The “Tobacco Products and Electronic Delivery Systems Control Bill” aims to “reduce the incidence of tobacco-related illness, disability and death”, however given the harsh restrictions it imposes on safer nicotine alternatives, it will do the exact opposite of what it aims to do.
South Arica’s controversial “Tobacco Products and Electronic Delivery Systems Control Bill“, has ignited significant public backlash due to its proposed prohibitions, price hikes, and harsh penalties. The bill aims to ban the display of tobacco and vape products in retail settings, including in specialty tobacco stores. It brings about substantial price increases for cigarettes, as well as for safer nicotine alternatives and sets a new sin tax on all nicotine products.
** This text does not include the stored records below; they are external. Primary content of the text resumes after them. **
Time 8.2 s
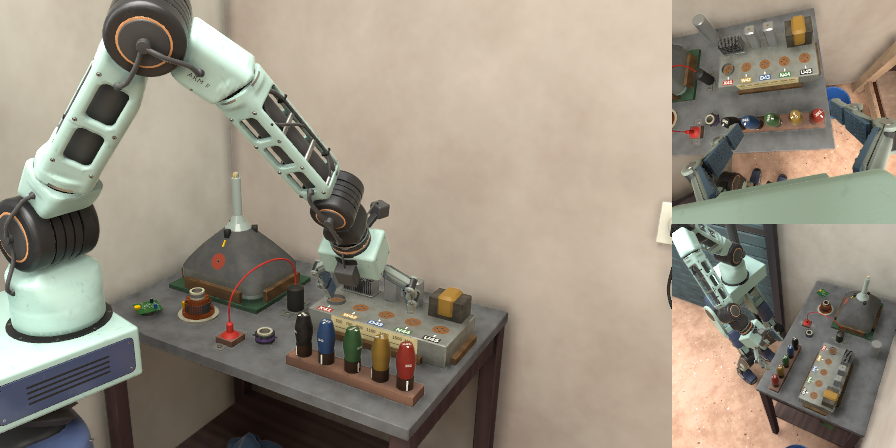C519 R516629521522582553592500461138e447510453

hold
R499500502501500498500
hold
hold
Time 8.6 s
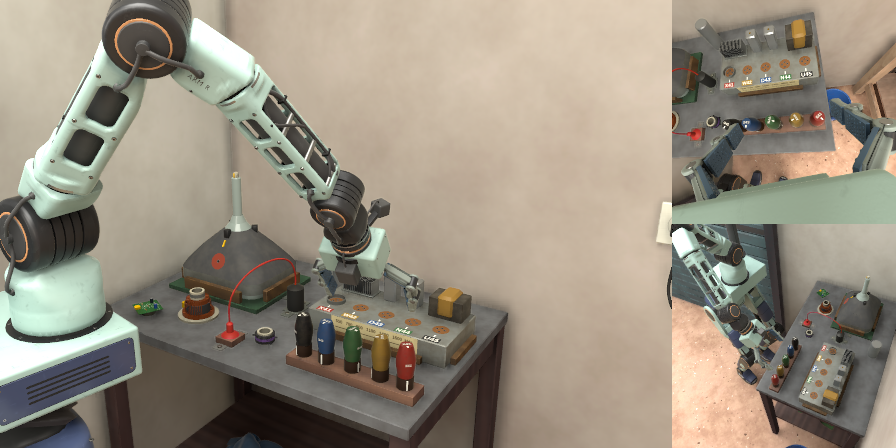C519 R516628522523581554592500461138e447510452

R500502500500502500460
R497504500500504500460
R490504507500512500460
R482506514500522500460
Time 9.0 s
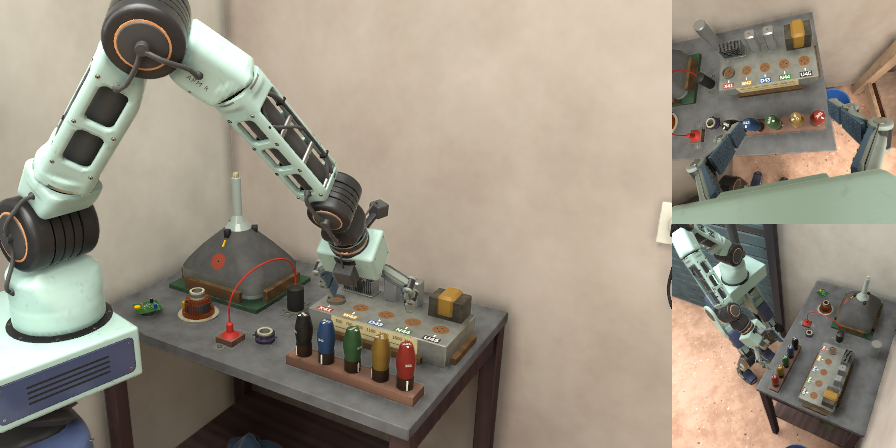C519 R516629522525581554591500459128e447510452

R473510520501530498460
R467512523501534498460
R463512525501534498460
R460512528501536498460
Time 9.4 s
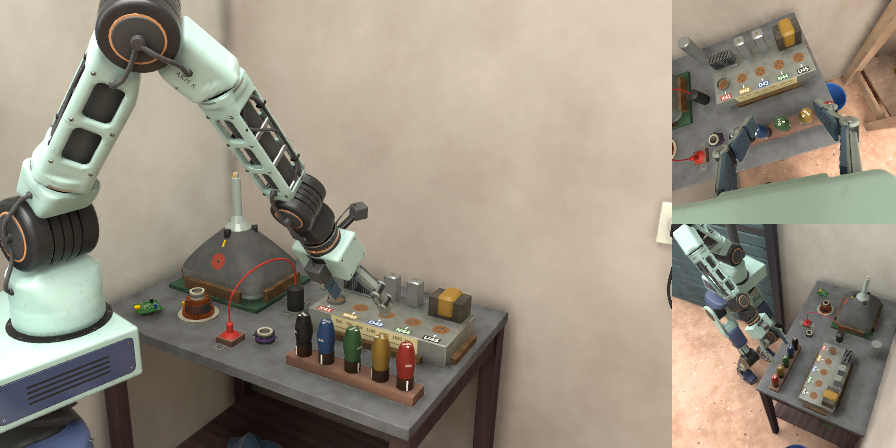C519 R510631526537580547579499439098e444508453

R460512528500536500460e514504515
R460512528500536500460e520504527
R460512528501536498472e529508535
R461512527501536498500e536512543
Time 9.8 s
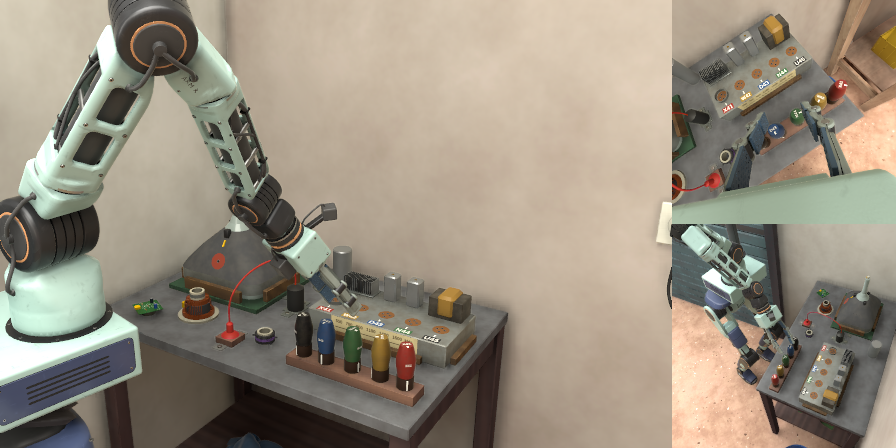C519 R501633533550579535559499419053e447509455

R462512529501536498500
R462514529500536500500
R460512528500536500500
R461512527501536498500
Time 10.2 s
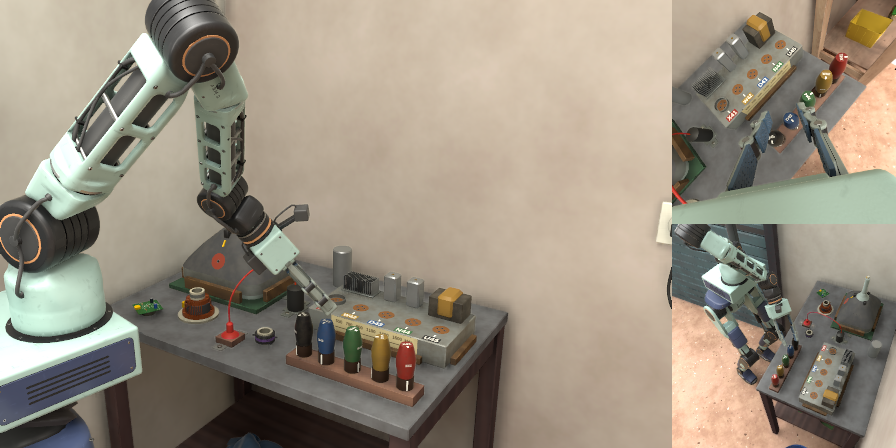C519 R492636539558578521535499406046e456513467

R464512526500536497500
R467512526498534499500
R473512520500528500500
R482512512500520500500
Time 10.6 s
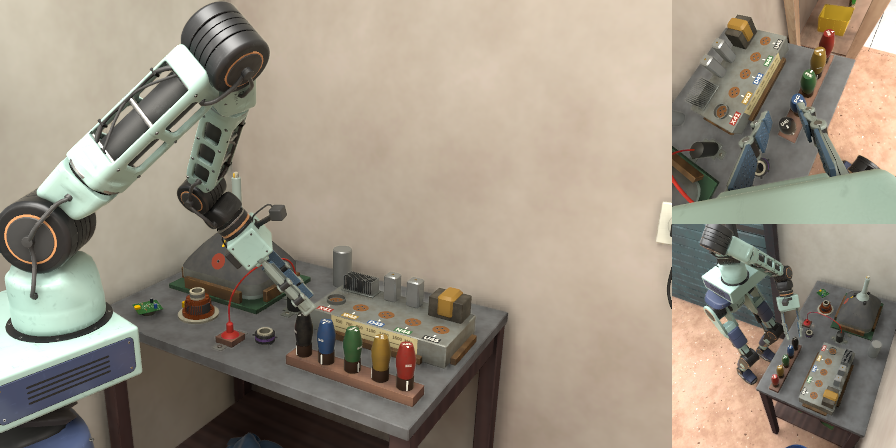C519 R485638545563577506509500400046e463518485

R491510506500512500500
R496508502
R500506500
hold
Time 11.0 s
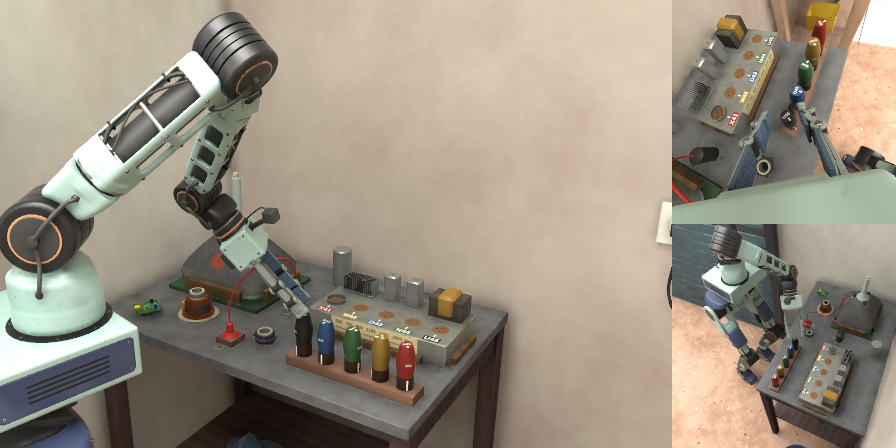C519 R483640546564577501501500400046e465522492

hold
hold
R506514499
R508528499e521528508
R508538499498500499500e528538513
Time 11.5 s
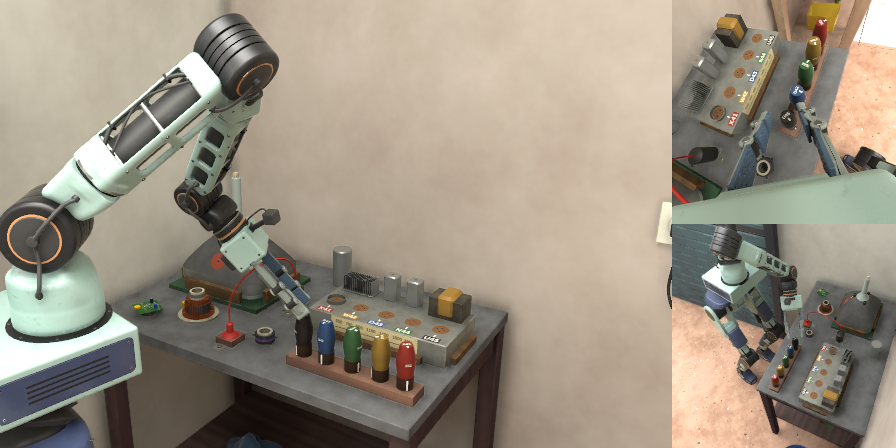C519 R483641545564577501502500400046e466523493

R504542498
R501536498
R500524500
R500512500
Tobacco harm reduction (THR) experts have incessantly argued that the bill unfairly lumps electronic delivery systems, including vapes, with traditional tobacco, hindering harm reduction efforts. Vape advocates, such as Tshepo Ranko and Dr. Kgosi Letlape, express concerns over this approach, emphasizing the ethical responsibility to provide information on harm reduction products to smokers seeking safer alternatives. As the president of the African Harm Reduction Alliance, Letlape worries that the bill marginalizes nicotine users, including those who have chosen vaping as a safer alternative to cigarettes.